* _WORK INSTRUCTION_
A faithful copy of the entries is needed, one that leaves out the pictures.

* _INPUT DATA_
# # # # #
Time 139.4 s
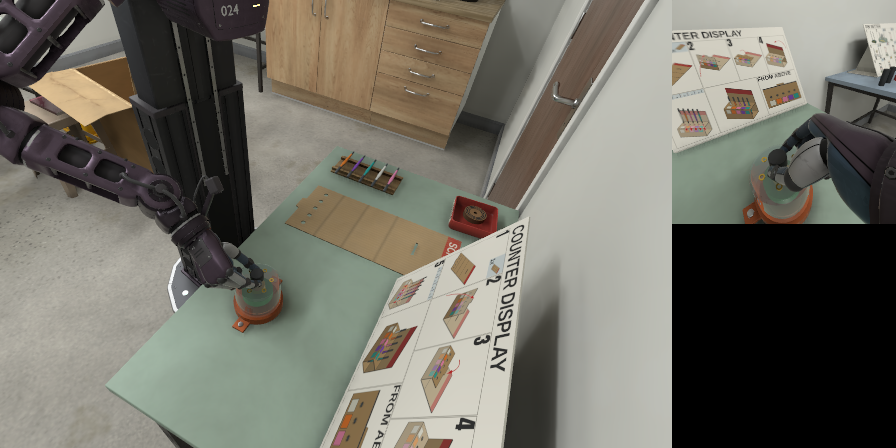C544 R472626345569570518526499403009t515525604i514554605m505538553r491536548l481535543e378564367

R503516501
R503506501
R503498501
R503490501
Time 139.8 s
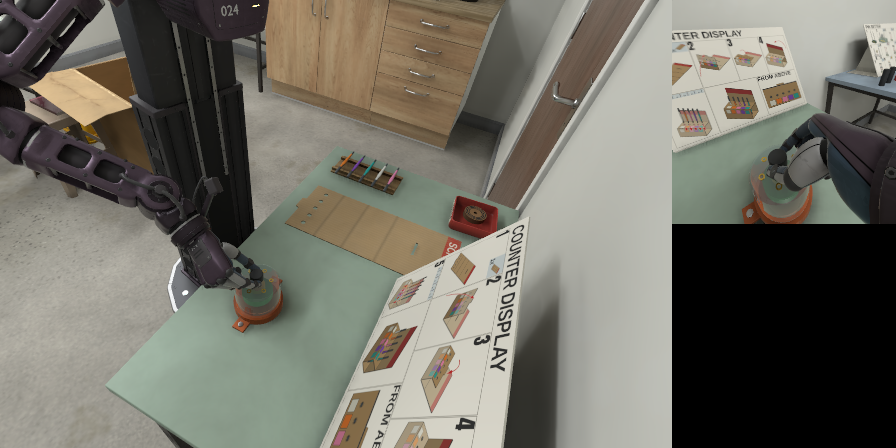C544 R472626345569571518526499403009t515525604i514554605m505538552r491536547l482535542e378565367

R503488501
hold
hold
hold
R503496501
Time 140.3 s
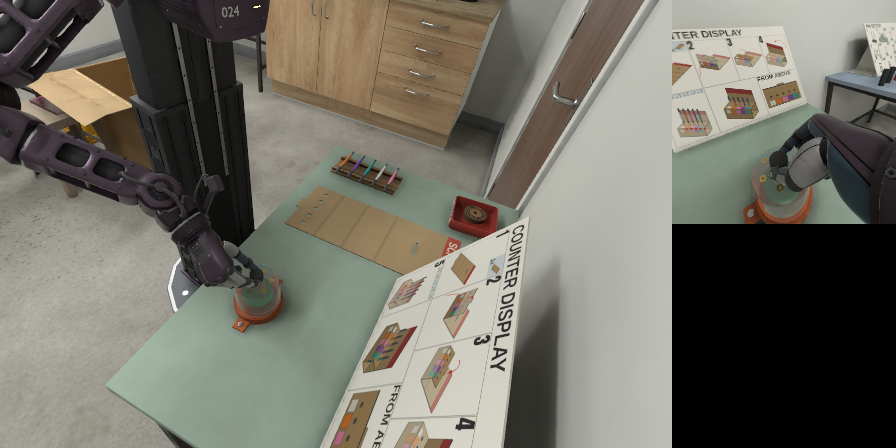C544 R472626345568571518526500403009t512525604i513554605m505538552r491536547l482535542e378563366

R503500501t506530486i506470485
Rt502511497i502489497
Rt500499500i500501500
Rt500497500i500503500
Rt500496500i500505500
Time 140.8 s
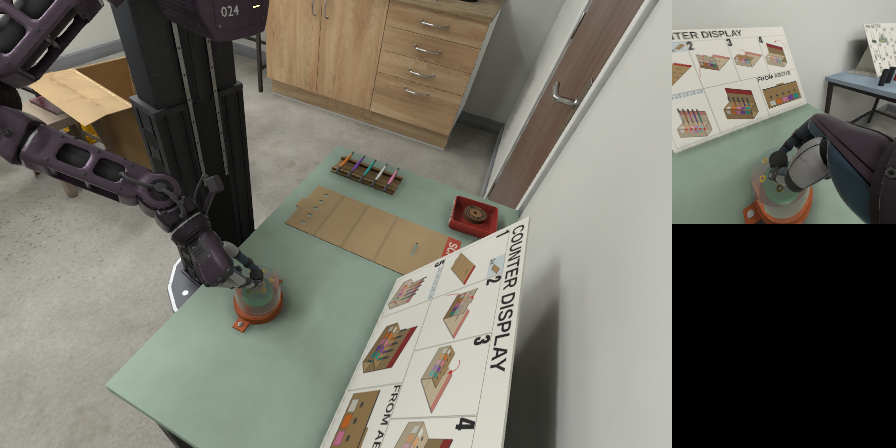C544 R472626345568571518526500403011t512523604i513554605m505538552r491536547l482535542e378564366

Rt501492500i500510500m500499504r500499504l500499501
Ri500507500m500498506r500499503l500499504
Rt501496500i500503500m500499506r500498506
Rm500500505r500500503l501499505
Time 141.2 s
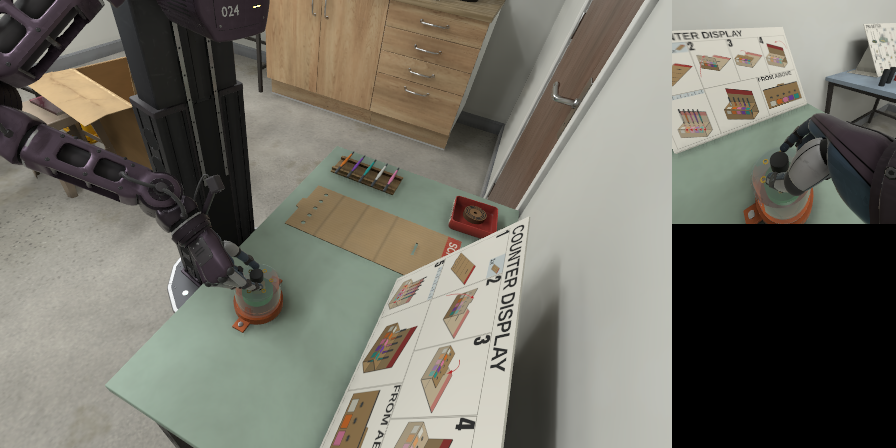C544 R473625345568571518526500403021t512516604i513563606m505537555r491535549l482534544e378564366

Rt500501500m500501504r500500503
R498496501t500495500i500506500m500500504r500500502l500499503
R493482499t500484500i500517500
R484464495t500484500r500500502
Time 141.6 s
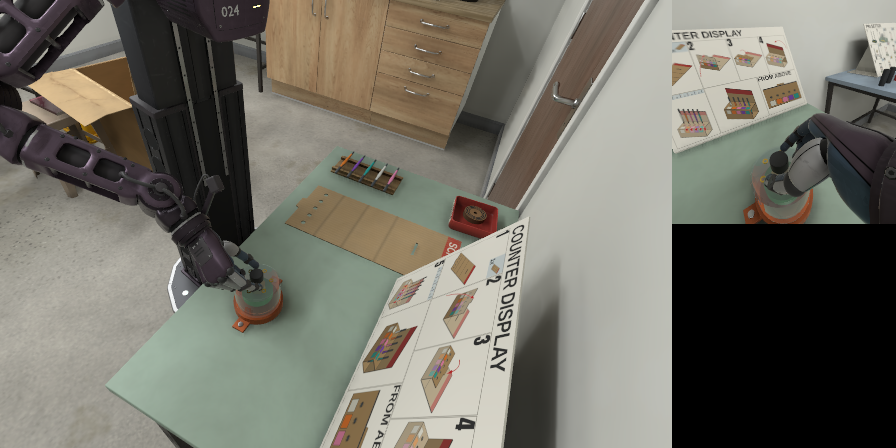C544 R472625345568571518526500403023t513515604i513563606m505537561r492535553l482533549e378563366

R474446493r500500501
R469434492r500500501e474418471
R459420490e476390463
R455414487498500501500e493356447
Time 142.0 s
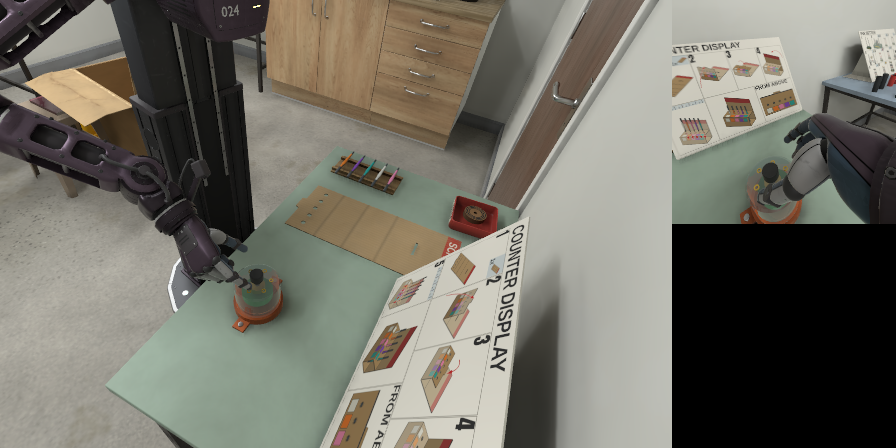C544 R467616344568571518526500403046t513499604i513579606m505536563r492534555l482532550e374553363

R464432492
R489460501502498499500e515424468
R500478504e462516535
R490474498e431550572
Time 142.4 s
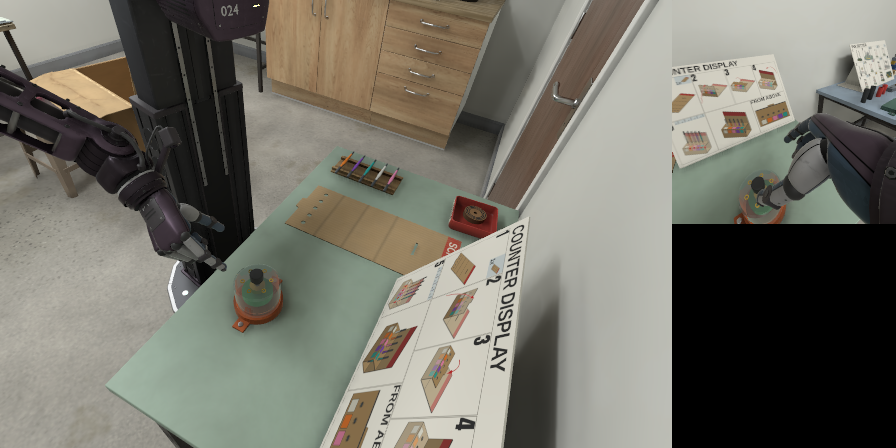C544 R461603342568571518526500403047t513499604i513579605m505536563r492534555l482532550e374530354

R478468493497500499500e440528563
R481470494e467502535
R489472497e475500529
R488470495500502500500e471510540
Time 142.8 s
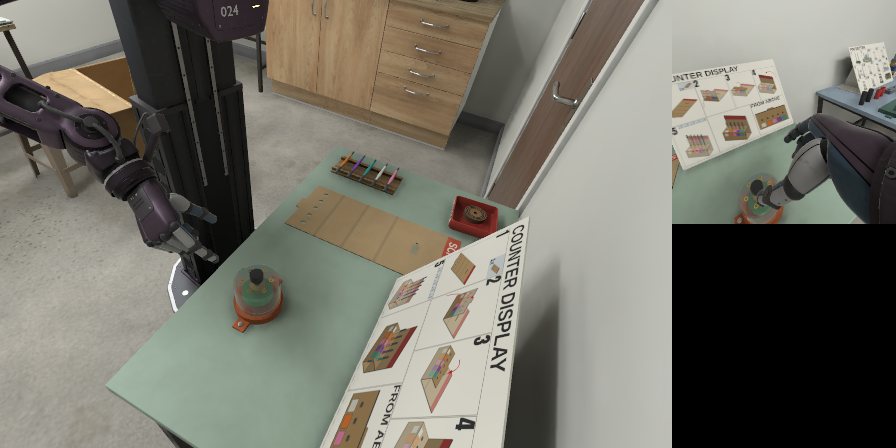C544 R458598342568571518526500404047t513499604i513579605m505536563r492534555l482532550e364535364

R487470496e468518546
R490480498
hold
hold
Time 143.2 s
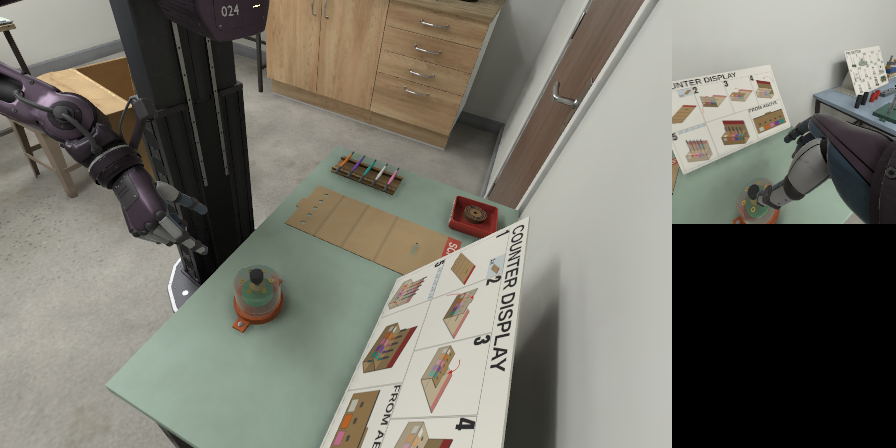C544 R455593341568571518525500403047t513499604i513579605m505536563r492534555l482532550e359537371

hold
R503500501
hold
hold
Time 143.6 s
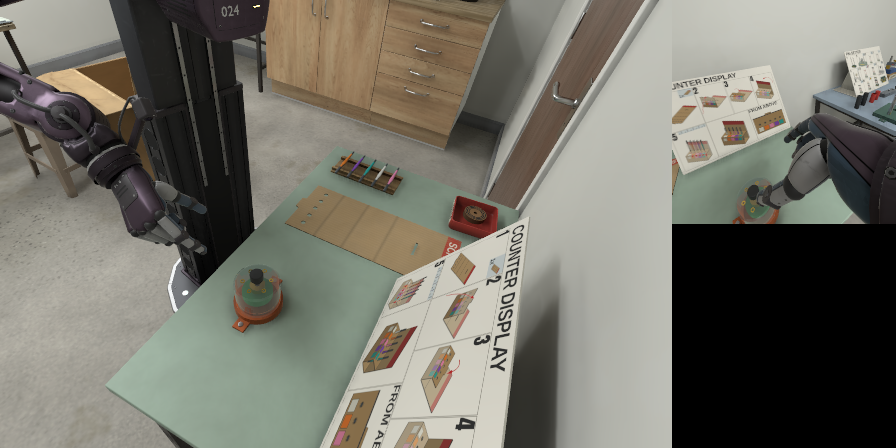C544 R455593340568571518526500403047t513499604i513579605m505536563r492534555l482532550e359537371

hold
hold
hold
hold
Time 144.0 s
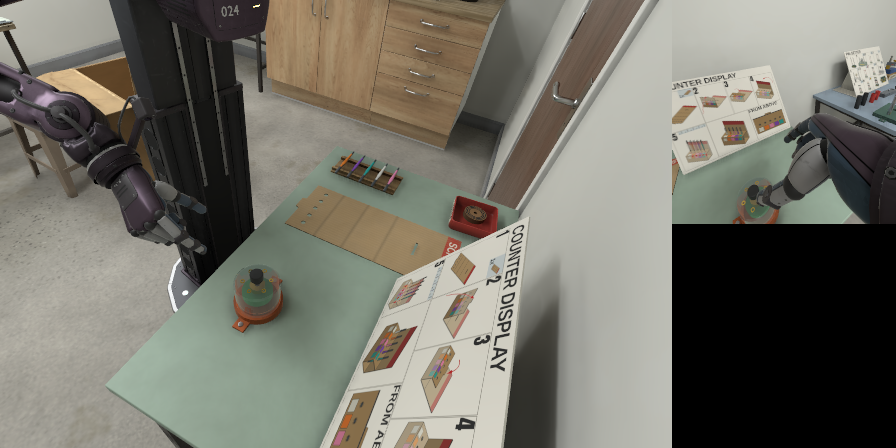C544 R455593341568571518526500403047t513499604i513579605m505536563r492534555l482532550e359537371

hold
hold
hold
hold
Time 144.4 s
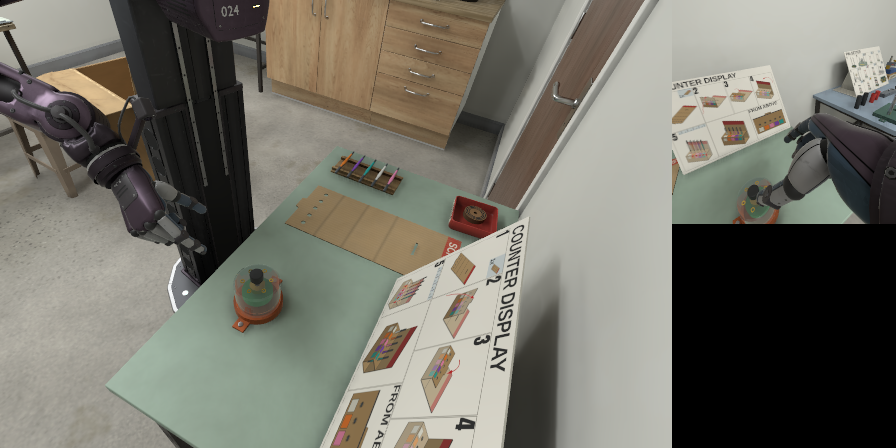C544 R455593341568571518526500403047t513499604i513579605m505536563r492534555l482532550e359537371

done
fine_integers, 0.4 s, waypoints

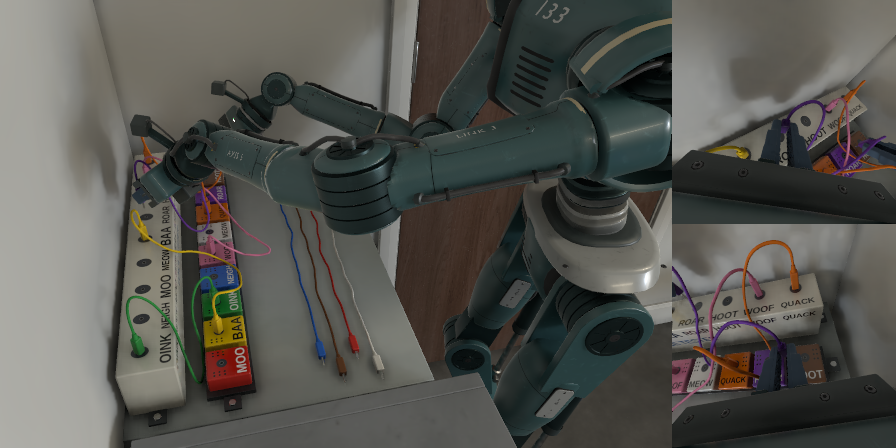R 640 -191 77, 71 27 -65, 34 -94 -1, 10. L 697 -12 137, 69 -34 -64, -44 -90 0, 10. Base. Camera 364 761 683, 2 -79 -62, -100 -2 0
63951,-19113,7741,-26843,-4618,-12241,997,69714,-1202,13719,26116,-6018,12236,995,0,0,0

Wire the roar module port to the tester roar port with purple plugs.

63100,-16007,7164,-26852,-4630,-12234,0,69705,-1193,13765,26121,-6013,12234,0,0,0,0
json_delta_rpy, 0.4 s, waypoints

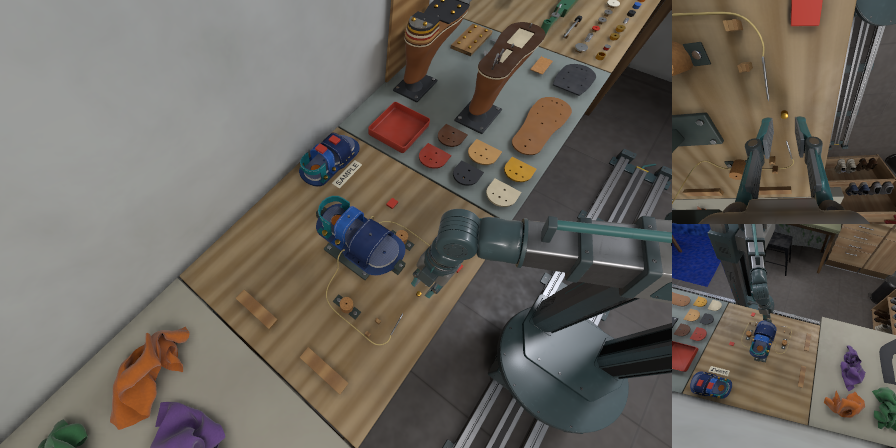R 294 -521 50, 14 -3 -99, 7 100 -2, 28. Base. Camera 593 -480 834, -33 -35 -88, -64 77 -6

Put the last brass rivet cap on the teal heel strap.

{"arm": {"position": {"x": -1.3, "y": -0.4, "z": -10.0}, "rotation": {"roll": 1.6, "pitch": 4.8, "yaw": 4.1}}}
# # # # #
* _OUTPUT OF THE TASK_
Time 139.4 s
C544 R472626345569570518526499403009t515525604i514554605m505538553r491536548l481535543e378564367

R503516501
R503506501
R503498501
R503490501
Time 139.8 s
C544 R472626345569571518526499403009t515525604i514554605m505538552r491536547l482535542e378565367

R503488501
hold
hold
hold
R503496501
Time 140.3 s
C544 R472626345568571518526500403009t512525604i513554605m505538552r491536547l482535542e378563366

R503500501t506530486i506470485
Rt502511497i502489497
Rt500499500i500501500
Rt500497500i500503500
Rt500496500i500505500
Time 140.8 s
C544 R472626345568571518526500403011t512523604i513554605m505538552r491536547l482535542e378564366

Rt501492500i500510500m500499504r500499504l500499501
Ri500507500m500498506r500499503l500499504
Rt501496500i500503500m500499506r500498506
Rm500500505r500500503l501499505
Time 141.2 s
C544 R473625345568571518526500403021t512516604i513563606m505537555r491535549l482534544e378564366

Rt500501500m500501504r500500503
R498496501t500495500i500506500m500500504r500500502l500499503
R493482499t500484500i500517500
R484464495t500484500r500500502
Time 141.6 s
C544 R472625345568571518526500403023t513515604i513563606m505537561r492535553l482533549e378563366

R474446493r500500501
R469434492r500500501e474418471
R459420490e476390463
R455414487498500501500e493356447
Time 142.0 s
C544 R467616344568571518526500403046t513499604i513579606m505536563r492534555l482532550e374553363

R464432492
R489460501502498499500e515424468
R500478504e462516535
R490474498e431550572
Time 142.4 s
C544 R461603342568571518526500403047t513499604i513579605m505536563r492534555l482532550e374530354

R478468493497500499500e440528563
R481470494e467502535
R489472497e475500529
R488470495500502500500e471510540
Time 142.8 s
C544 R458598342568571518526500404047t513499604i513579605m505536563r492534555l482532550e364535364

R487470496e468518546
R490480498
hold
hold
Time 143.2 s
C544 R455593341568571518525500403047t513499604i513579605m505536563r492534555l482532550e359537371

hold
R503500501
hold
hold
Time 143.6 s
C544 R455593340568571518526500403047t513499604i513579605m505536563r492534555l482532550e359537371

hold
hold
hold
hold
Time 144.0 s
C544 R455593341568571518526500403047t513499604i513579605m505536563r492534555l482532550e359537371

hold
hold
hold
hold
Time 144.4 s
C544 R455593341568571518526500403047t513499604i513579605m505536563r492534555l482532550e359537371

done
fine_integers, 0.4 s, waypoints

R 640 -191 77, 71 27 -65, 34 -94 -1, 10. L 697 -12 137, 69 -34 -64, -44 -90 0, 10. Base. Camera 364 761 683, 2 -79 -62, -100 -2 0
63951,-19113,7741,-26843,-4618,-12241,997,69714,-1202,13719,26116,-6018,12236,995,0,0,0

Wire the roar module port to the tester roar port with purple plugs.

63100,-16007,7164,-26852,-4630,-12234,0,69705,-1193,13765,26121,-6013,12234,0,0,0,0
json_delta_rpy, 0.4 s, waypoints

R 294 -521 50, 14 -3 -99, 7 100 -2, 28. Base. Camera 593 -480 834, -33 -35 -88, -64 77 -6

Put the last brass rivet cap on the teal heel strap.

{"arm": {"position": {"x": -1.3, "y": -0.4, "z": -10.0}, "rotation": {"roll": 1.6, "pitch": 4.8, "yaw": 4.1}}}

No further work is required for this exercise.